I also had an xray done today - he will look at it tonite and call me tomorrow - it was basically done to reassure me that the stone hasn't moved since my last xray, and I pray that IS what he tells me when he calls.

Monday, June 30, 2008

I survived the weekend

Major issues here! Good god - what I would do to just feel like myself again! I think I have a stomach bug, or at least I did over the weekend. Threw up my lunch on Saturday and wound up missing the fireworks because I went to bed at 7:00. Sam was here, which made the kids happy. Joe was running around most of the weekend, with and without Sam, it was pretty crazy. But man! The anxiety I have is not to be believed. I would like to take my blood pressure - wondering if it is higher than usual. And of course, when I google high blood pressure and ESWL, it looks like that shockwave shit causes some people to experience high blood pressure after. Its been almost a month since I had it.

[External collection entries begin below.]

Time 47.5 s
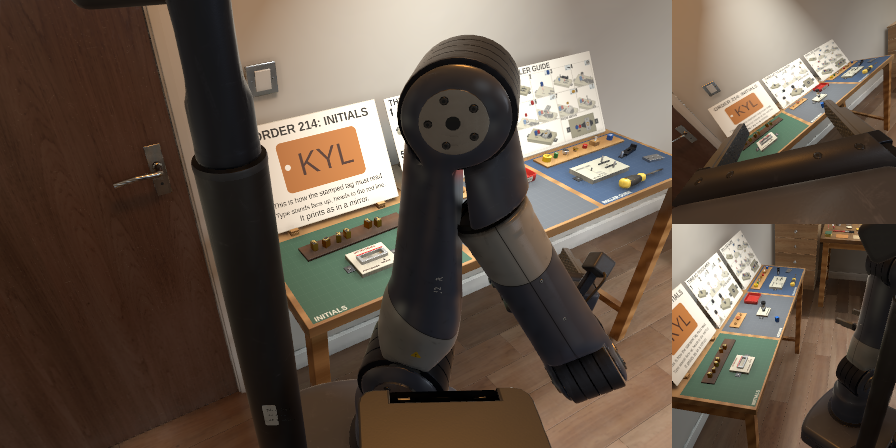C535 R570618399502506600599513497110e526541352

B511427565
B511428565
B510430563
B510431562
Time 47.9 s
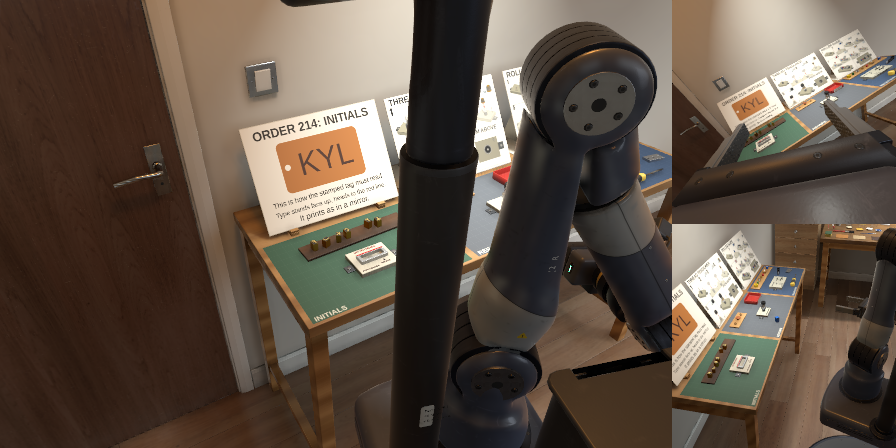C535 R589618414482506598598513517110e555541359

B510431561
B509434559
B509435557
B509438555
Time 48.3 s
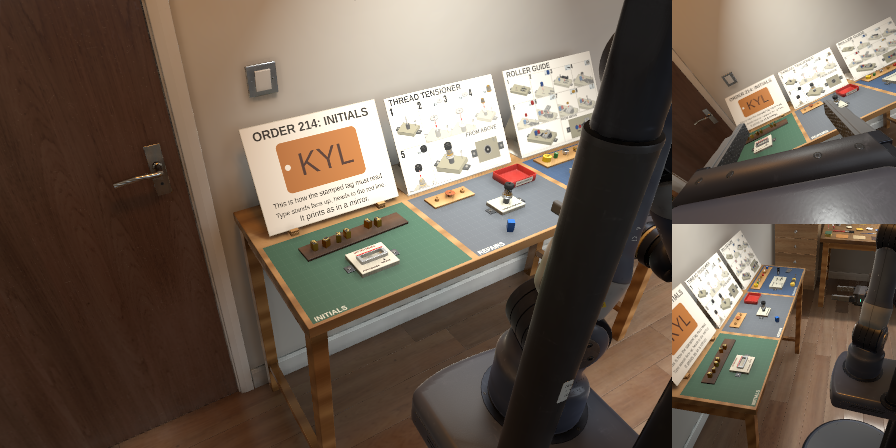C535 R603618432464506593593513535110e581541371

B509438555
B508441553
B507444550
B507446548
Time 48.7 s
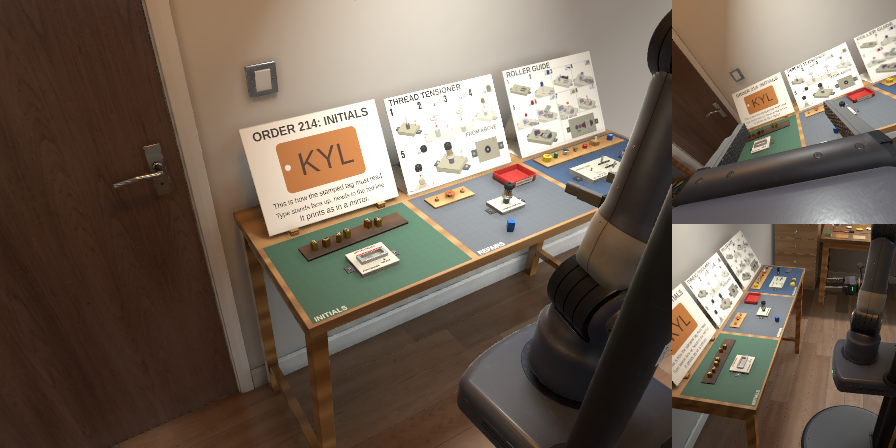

Today I will call and make my follow up appt with Cubelli. I honestly have no idea how the heck I am going to remain rational and calm for the trip to the shore. We leave on Saturday, we come back next week, and I am praying I am ok.

Now this is just sick!

I just opened the mail. THIS IS NOT A BILL from St. Clares. Ready for this? My two day nightmare cost $32,065.52!!! Yup, you read that right! My insurance company is going to be like holy cow, when they see this bill as well as the lithotripsy bill.

Saturday, June 28, 2008

No supplements today

And I think I feel better. Last night I lay in bed feeling like I was having a panic attack. Sam is here, and him, Joe and the kids had a fine old time out back, had a fire going, went swimming, toasted marshmallows....while I lay in bed feeling my heart pounding and just not feeling "right". This anxiety: is it the supplements or my fear of the pain? I feel just slight twinges in my kidney, and I start hyperventilating. I am petrified the stone that is in there will come down, clog me up and send me to the emergency room in agonizing pain. THIS IS AWFUL!!! I cannot live like this! Its literally killing me. I just do not feel right. Not sure if the supplements had anything to do with it but today I didn't take any, and I *think* I am a bit better. Really, I think when we come back from the shore I am going to make my appt to see Cubelli and just get the ball rolling on the stone. I really really thought I could just "let it go", take a break and maybe do it when I absolutely had to, but I just want to get it over with at this point. I dont know if anyone has ever died of anxiety but I feel like I will if I dont get rid of this stinking stone.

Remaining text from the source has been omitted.